The Lung Subtyping Platform, which will likely be GeneCentric's first commercial clinical test, differentiates squamous and non-squamous subtypes of non-small cell lung cancer. Squamous cell carcinoma affects the cells in the lining of the lungs, while other subtypes of NSCLC impact large cells or cells in the tiny air sacs in the lung.

GeneCentric's subtyping test has the potential to help oncologists better characterize their patients' disease and prescribe the targeted treatment they are more likely to benefit from and less likely to experience adverse events with. According to Myla Lai-Goldman, CEO of GeneCentric, the company plans to eventually update the Lung Subtyping Platform so it can further discern whether patients have small cell lung cancer, carcinoid disease, or different types of adenocarcinoma.

GeneCentric plans to market the test as tool that oncologists and pathologists can use in addition to histopathological data to diagnose lung cancer. "All clinicians and pathologists who care for lung cancer patients will be interested in the assay," Lai-Goldman said. She noted that GeneCentric hasn't established a price for the subtyping test.

The company is launching the Lung Subtyping Platform as a lab-developed test based on a number of published studies that show the test's ability to gauge NSCLC subtypes. For example, in a paper published in 2006 in the Journal of Clinical Oncology, researchers led by UNC's Hayes described how they selected a subset of prognostic genes by analyzing lung cancer tissue samples from three different cohorts with DNA microarray assays.

"Tumor subtypes were distinguishable by many hundreds of genes, and lists generated in one cohort were predictive of tumor subtypes in the two other cohorts," the researchers reported in the paper. "Tumor subtypes correlated with clinically relevant covariates, including stage-specific survival and metastatic pattern."

The other exclusive license that GeneCentric has garnered from UNC is for a 13-gene VEGF signature, dubbed the "Hypoxia Signature," which in previous studies has been shown to characterize poor outcomes and distant metastases in breast, lung, and brain cancer patients. Additionally, exploratory analyses by researchers led by Scripps Research Institute's Scooter Willis has shown that the signature may predict which breast cancer patients could live longer after treatment with Genentech's anti-angiogenic drug Avastin (bevacizumab).

"We envision the 13-gene assay to have significant value as a companion diagnostic for pharma. So, for now, we do not have plans to offer it as a clinical diagnostic," Lai-Goldman told PGx Reporter. "As we complete additional validation studies … our commercialization plans may change."

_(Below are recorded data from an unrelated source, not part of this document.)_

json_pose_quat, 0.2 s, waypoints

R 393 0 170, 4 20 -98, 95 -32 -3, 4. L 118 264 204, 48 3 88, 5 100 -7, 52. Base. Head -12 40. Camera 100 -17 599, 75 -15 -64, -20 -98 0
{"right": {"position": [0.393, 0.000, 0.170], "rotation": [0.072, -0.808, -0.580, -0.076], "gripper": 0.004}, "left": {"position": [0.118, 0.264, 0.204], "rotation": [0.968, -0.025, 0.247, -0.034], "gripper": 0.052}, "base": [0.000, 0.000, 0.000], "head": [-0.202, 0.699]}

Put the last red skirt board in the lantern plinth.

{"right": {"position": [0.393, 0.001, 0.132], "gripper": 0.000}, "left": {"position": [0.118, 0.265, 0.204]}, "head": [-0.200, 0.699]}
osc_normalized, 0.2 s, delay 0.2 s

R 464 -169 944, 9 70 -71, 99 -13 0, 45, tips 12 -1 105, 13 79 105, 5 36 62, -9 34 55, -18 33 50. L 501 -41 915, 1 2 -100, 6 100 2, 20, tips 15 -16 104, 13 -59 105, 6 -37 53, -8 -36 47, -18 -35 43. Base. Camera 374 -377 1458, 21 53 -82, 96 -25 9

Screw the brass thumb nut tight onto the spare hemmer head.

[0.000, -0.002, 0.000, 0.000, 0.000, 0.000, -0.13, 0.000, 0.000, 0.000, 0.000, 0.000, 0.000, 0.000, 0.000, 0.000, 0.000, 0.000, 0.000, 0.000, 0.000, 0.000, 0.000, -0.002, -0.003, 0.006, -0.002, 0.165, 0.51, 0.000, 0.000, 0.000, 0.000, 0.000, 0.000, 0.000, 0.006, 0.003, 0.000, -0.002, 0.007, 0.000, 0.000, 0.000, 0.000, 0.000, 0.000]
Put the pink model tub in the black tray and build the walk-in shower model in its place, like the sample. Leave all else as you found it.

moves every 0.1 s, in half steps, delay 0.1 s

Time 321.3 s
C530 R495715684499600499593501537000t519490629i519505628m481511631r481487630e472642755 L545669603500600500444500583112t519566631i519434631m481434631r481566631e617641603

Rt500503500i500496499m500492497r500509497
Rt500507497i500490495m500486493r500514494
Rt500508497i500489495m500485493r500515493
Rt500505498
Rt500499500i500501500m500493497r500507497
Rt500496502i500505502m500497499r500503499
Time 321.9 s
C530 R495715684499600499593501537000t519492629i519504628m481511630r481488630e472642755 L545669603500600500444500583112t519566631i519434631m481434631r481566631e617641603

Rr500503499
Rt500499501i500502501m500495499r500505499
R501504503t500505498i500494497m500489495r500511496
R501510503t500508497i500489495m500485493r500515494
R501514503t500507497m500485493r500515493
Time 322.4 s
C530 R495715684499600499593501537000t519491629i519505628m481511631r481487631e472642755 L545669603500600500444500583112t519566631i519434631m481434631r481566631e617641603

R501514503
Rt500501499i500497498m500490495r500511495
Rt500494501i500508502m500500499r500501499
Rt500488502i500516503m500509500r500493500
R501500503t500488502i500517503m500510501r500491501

In the Scripps exploratory study, presented at the American Society of Clinical Oncology's annual meeting this year, Willis and colleagues analyzed 122 formalin-fixed, paraffin-embedded tissue samples from breast cancer patients enrolled in the E2100 trial comparing treatment with Avastin plus paclitaxel to paclitaxel alone. The researchers found that progression-free survival was the same in both treatment arms, despite whether patients had low or high VEGF signatures. However, patients with the high VEGF signature in both treatments arms experienced an overall survival benefit compared to those with a low VEGF signature.

"This signature, which suggests that the response to hypoxia includes the ability to promote new blood and lymphatic vessel formation, shows great potential as a predictive biomarker of those patients to whom bevacizumab would convey an OS advantage benefit," Willis et al. concluded in the abstract presented at the ASCO meeting. "We note with great caution that this exploratory analysis of trial subset is underpowered, hence, this compact VEGF signature is being pursued in other bevacizumab trial sets."

Last year, the US Food and Drug Administration revoked Avastin's breast cancer indication "after concluding that the drug has not been shown to be safe and effective for that use." The agency has encouraged Roche subsidiary Genentech to continue to explore biomarkers that might identify which breast cancer patients respond to the drug (PGx Reporter 11/30/2011).